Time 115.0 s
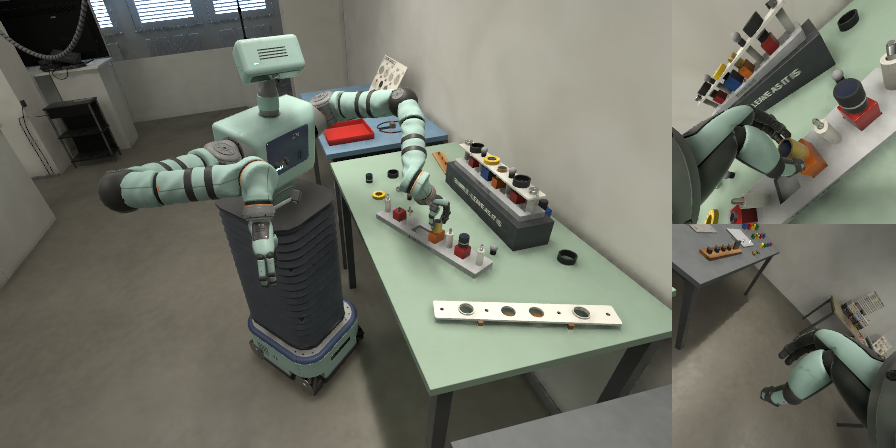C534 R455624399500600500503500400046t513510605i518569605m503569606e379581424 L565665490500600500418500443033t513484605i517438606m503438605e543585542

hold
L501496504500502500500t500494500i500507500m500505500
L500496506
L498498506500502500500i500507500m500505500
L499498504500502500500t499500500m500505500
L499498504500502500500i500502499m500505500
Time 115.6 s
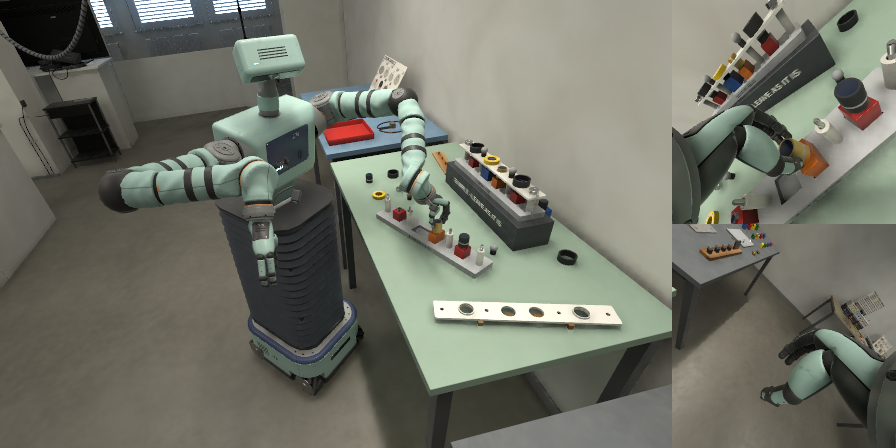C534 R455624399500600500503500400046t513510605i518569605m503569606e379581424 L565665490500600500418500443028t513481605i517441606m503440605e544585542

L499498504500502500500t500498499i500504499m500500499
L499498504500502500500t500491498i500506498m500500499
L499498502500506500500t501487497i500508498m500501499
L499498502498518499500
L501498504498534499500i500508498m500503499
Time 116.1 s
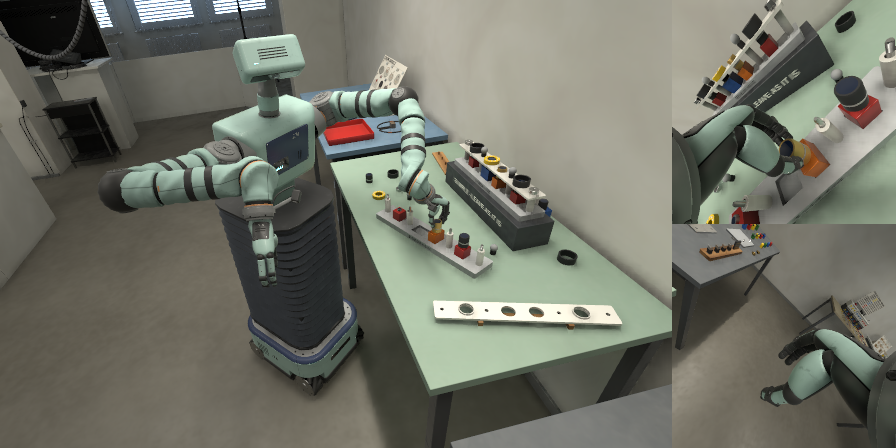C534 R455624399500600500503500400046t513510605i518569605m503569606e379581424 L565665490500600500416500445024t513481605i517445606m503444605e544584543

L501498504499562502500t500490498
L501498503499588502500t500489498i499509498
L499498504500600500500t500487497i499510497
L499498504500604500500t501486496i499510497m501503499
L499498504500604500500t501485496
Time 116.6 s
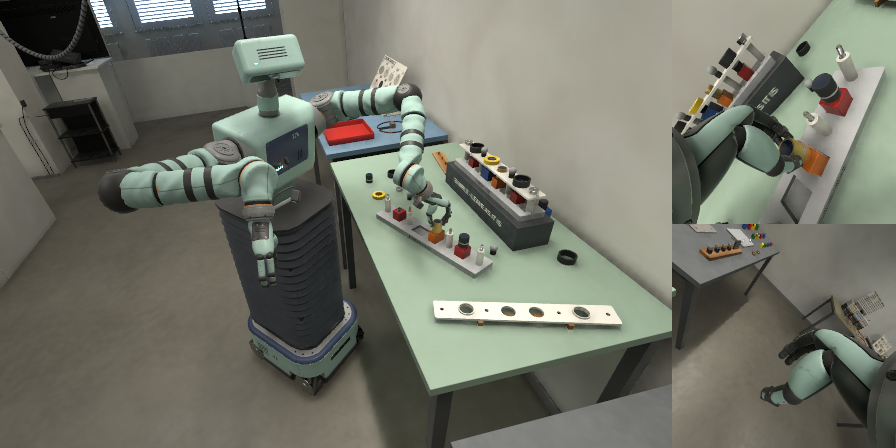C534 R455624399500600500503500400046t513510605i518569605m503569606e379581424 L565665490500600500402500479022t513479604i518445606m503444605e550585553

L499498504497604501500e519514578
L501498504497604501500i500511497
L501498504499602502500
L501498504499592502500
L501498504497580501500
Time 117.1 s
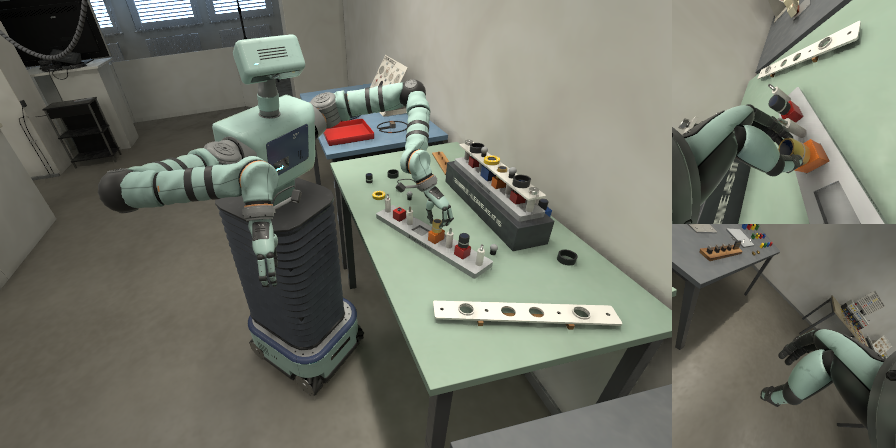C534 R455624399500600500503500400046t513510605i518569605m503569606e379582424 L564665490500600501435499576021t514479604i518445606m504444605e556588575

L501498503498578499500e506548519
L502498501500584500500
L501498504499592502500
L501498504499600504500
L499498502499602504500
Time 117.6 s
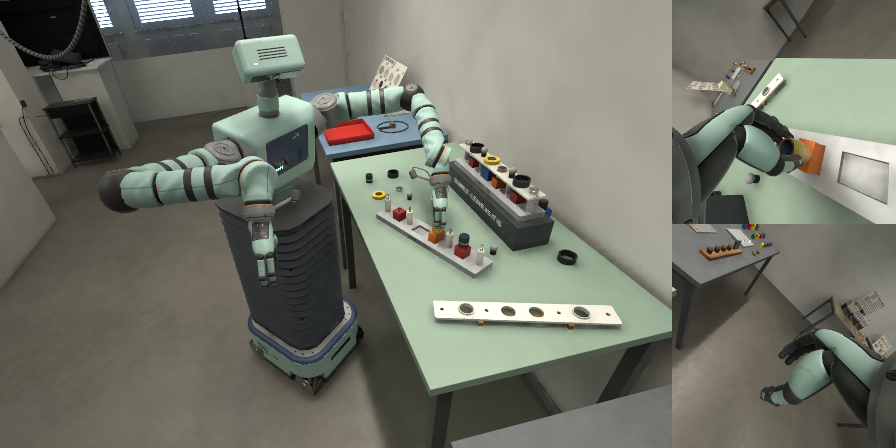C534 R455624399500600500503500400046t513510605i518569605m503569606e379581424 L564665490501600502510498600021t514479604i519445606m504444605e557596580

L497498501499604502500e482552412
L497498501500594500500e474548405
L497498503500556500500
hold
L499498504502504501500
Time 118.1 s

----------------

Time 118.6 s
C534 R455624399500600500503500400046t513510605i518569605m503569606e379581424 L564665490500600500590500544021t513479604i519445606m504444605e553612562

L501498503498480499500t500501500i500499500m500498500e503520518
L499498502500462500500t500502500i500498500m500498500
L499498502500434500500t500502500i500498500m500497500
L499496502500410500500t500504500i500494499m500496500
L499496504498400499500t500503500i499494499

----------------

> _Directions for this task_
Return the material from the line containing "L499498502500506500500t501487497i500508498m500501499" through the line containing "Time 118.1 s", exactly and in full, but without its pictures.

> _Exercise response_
L499498502500506500500t501487497i500508498m500501499
L499498502498518499500
L501498504498534499500i500508498m500503499
Time 116.1 s
C534 R455624399500600500503500400046t513510605i518569605m503569606e379581424 L565665490500600500416500445024t513481605i517445606m503444605e544584543

L501498504499562502500t500490498
L501498503499588502500t500489498i499509498
L499498504500600500500t500487497i499510497
L499498504500604500500t501486496i499510497m501503499
L499498504500604500500t501485496
Time 116.6 s
C534 R455624399500600500503500400046t513510605i518569605m503569606e379581424 L565665490500600500402500479022t513479604i518445606m503444605e550585553

L499498504497604501500e519514578
L501498504497604501500i500511497
L501498504499602502500
L501498504499592502500
L501498504497580501500
Time 117.1 s
C534 R455624399500600500503500400046t513510605i518569605m503569606e379582424 L564665490500600501435499576021t514479604i518445606m504444605e556588575

L501498503498578499500e506548519
L502498501500584500500
L501498504499592502500
L501498504499600504500
L499498502499602504500
Time 117.6 s
C534 R455624399500600500503500400046t513510605i518569605m503569606e379581424 L564665490501600502510498600021t514479604i519445606m504444605e557596580

L497498501499604502500e482552412
L497498501500594500500e474548405
L497498503500556500500
hold
L499498504502504501500
Time 118.1 s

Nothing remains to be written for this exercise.